Creating Diverse Ensemble Classifiers to Reduce Supervision
TEXAS UNIV AT AUSTIN
Pagination or Media Count:
Ensemble methods like Bagging and Boosting which combine the decisions of multiple hypotheses are some of the strongest existing machine learning methods. The diversity of the members of an ensemble is known to be an important factor in determining its generalization error. In this thesis, we present a new method for generating ensembles, DECORATE Diverse Ensemble Creation by Oppositional Relabeling of Artificial Training Examples, that directly constructs diverse hypotheses using additional artificially-generated training examples. The technique is a simple, general meta-learner that can use any strong learner as a base classifier to build diverse committees. The diverse ensembles produced by DECORATE are very effective for reducing the amount of supervision required for building accurate models. The first task we demonstrate this on is classification given a fixed training set. Experimental results using decision-tree induction as a base learner demonstrate that our approach consistently achieves higher predictive accuracy than the base classifier, Bagging and Random Forests. Also, DECORATE attains higher accuracy than Boosting on small training sets, and achieves comparable performance on larger training sets.

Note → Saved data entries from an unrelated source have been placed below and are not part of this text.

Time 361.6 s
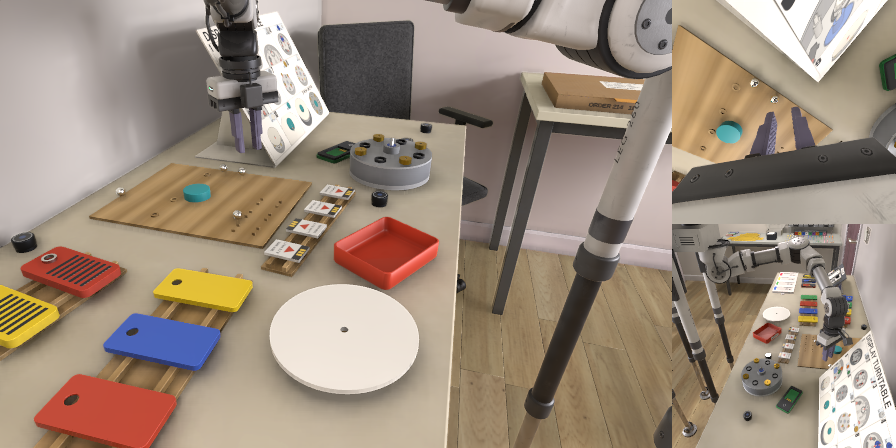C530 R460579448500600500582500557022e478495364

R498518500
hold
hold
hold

Additional experiments demonstrate DECORATEs resilience to imperfections in data, in the form of missing features, classification noise, and feature noise. Unlike the active learning setting, in many learning problems the class labels for all instances are known, but feature values may be missing and can be acquired at a cost. For building accurate predictive models, acquiring complete information for all instances is often quite expensive, while acquiring information for a random subset of instances may not be optimal. We formalize the task of active feature-value acquisition, which tries to reduce the cost of achieving a desired model accuracy by identifying instances for which obtaining complete information is most informative.